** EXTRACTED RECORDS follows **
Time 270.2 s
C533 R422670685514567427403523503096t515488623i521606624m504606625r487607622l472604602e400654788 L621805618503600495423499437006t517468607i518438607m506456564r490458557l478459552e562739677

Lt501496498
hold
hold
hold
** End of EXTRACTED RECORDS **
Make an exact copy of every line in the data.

Time 270.2 s
C533 R422670685514567427403523503096t515488623i521606624m504606625r487607622l472604602e400654788 L621805618503600495423499437006t517468607i518438607m506456564r490458557l478459552e562739677

Lt501496498
hold
hold
hold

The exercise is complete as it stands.